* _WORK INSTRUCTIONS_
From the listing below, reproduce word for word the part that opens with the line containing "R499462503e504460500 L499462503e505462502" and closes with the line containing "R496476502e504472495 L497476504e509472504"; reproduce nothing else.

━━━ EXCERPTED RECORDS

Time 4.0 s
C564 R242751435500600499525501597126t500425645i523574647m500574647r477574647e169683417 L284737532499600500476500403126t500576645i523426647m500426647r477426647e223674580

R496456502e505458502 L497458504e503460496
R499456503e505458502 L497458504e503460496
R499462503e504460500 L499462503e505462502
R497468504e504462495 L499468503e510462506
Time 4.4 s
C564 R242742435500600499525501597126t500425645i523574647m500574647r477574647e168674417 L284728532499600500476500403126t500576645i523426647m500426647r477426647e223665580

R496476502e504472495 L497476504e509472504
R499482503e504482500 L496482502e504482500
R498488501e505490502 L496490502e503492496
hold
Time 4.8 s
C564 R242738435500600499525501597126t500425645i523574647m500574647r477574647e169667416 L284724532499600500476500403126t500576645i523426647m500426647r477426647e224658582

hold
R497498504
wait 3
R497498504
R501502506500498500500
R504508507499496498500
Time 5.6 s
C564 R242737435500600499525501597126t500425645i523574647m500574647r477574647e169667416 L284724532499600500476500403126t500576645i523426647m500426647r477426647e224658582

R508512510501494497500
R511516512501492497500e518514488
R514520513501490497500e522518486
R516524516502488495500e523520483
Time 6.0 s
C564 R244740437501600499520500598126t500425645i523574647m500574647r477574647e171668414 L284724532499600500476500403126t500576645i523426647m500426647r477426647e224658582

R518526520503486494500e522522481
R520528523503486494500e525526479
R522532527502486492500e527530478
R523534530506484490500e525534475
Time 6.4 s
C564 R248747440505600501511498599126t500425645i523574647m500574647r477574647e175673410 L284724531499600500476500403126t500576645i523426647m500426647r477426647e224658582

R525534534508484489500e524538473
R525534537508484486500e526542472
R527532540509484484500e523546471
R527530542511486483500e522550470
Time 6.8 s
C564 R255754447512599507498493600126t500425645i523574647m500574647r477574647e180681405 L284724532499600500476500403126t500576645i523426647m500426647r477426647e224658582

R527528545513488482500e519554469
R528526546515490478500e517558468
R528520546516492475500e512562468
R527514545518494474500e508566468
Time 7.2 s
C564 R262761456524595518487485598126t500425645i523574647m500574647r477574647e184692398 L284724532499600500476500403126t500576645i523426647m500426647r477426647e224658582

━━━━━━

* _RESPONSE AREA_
R499462503e504460500 L499462503e505462502
R497468504e504462495 L499468503e510462506
Time 4.4 s
C564 R242742435500600499525501597126t500425645i523574647m500574647r477574647e168674417 L284728532499600500476500403126t500576645i523426647m500426647r477426647e223665580

R496476502e504472495 L497476504e509472504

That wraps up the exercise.